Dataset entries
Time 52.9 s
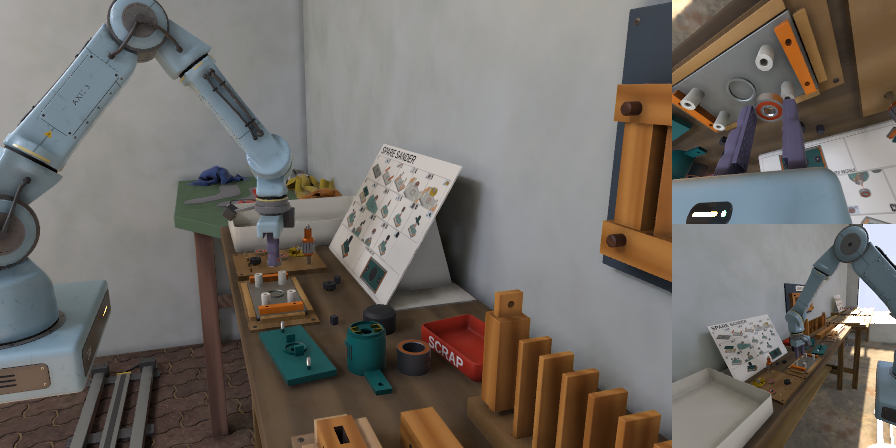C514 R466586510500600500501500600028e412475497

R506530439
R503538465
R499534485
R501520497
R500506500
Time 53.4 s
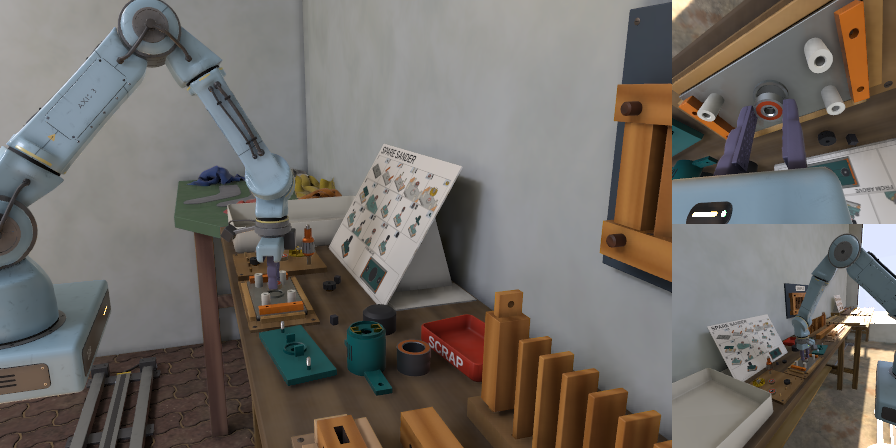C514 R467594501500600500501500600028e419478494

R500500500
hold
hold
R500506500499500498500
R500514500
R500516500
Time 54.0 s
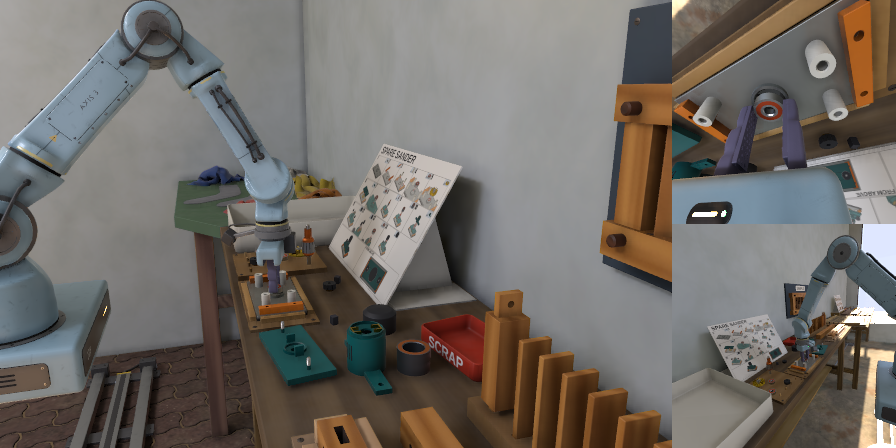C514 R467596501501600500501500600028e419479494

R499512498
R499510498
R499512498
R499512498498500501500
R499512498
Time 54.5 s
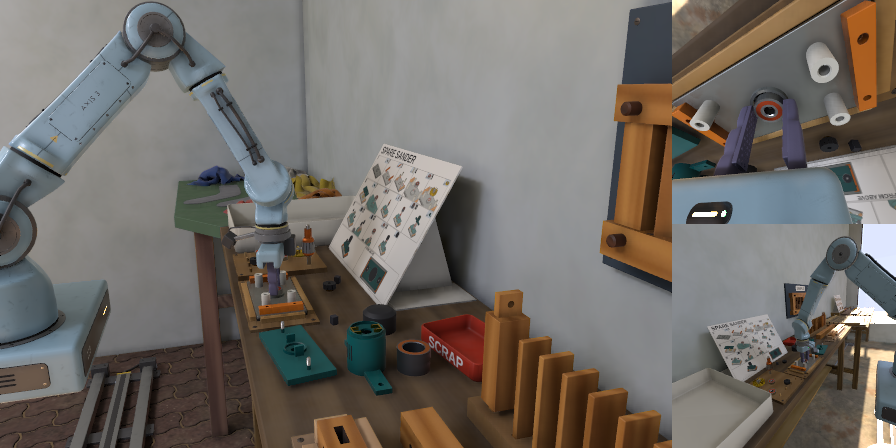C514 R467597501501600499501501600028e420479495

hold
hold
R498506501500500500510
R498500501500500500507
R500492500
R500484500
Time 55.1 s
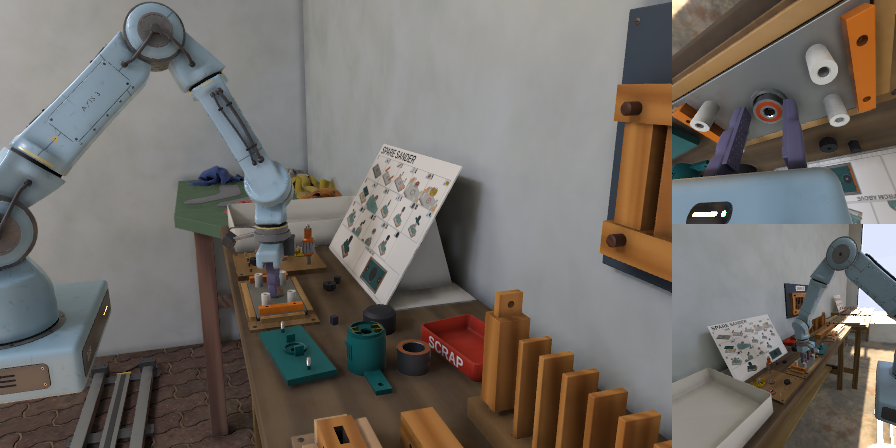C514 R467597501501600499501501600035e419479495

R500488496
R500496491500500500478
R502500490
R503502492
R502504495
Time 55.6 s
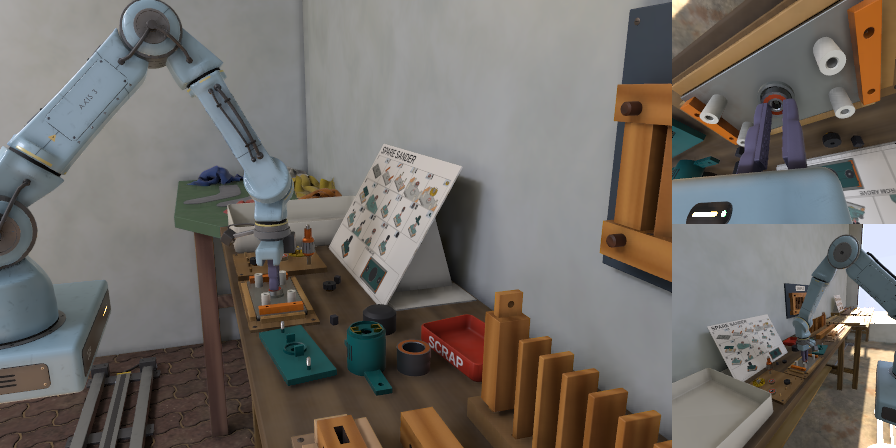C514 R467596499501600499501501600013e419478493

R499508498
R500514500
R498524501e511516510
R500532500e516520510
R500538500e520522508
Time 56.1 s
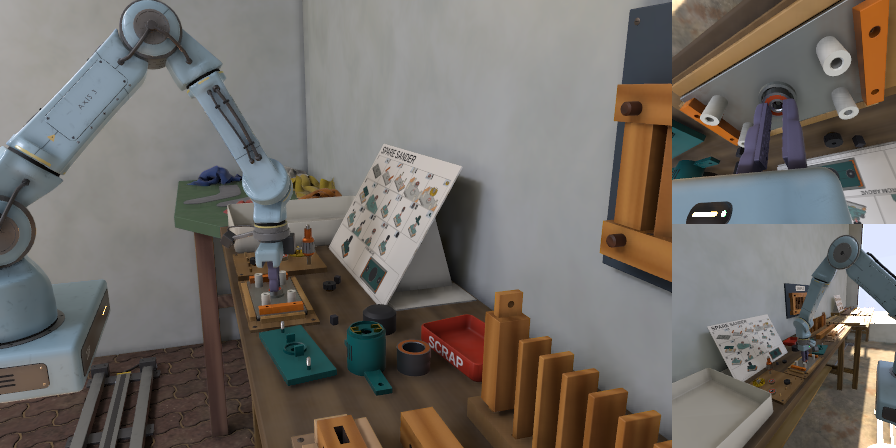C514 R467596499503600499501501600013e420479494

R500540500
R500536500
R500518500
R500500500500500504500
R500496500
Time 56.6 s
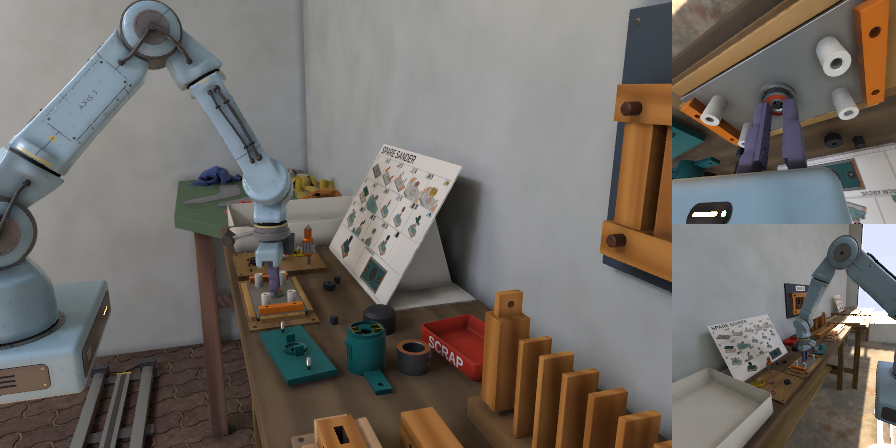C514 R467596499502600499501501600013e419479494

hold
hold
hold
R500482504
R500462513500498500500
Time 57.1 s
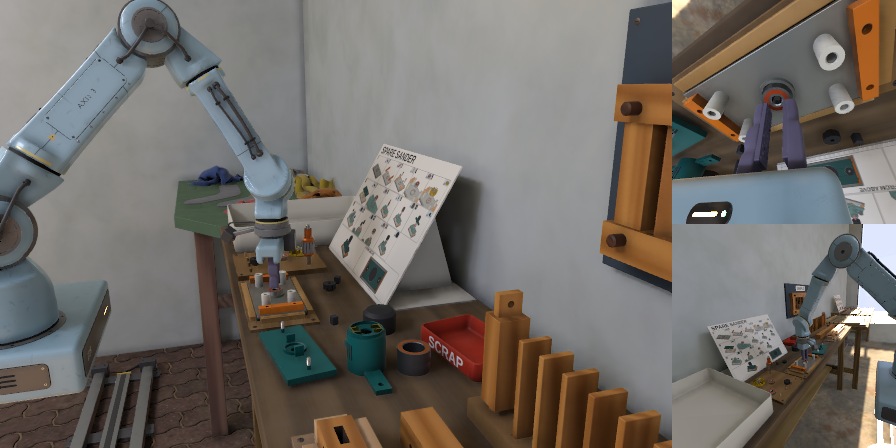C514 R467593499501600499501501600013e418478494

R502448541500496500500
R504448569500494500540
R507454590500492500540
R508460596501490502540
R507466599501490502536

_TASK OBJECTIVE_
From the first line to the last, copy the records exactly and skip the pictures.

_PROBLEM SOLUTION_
Time 52.9 s
C514 R466586510500600500501500600028e412475497

R506530439
R503538465
R499534485
R501520497
R500506500
Time 53.4 s
C514 R467594501500600500501500600028e419478494

R500500500
hold
hold
R500506500499500498500
R500514500
R500516500
Time 54.0 s
C514 R467596501501600500501500600028e419479494

R499512498
R499510498
R499512498
R499512498498500501500
R499512498
Time 54.5 s
C514 R467597501501600499501501600028e420479495

hold
hold
R498506501500500500510
R498500501500500500507
R500492500
R500484500
Time 55.1 s
C514 R467597501501600499501501600035e419479495

R500488496
R500496491500500500478
R502500490
R503502492
R502504495
Time 55.6 s
C514 R467596499501600499501501600013e419478493

R499508498
R500514500
R498524501e511516510
R500532500e516520510
R500538500e520522508
Time 56.1 s
C514 R467596499503600499501501600013e420479494

R500540500
R500536500
R500518500
R500500500500500504500
R500496500
Time 56.6 s
C514 R467596499502600499501501600013e419479494

hold
hold
hold
R500482504
R500462513500498500500
Time 57.1 s
C514 R467593499501600499501501600013e418478494

R502448541500496500500
R504448569500494500540
R507454590500492500540
R508460596501490502540
R507466599501490502536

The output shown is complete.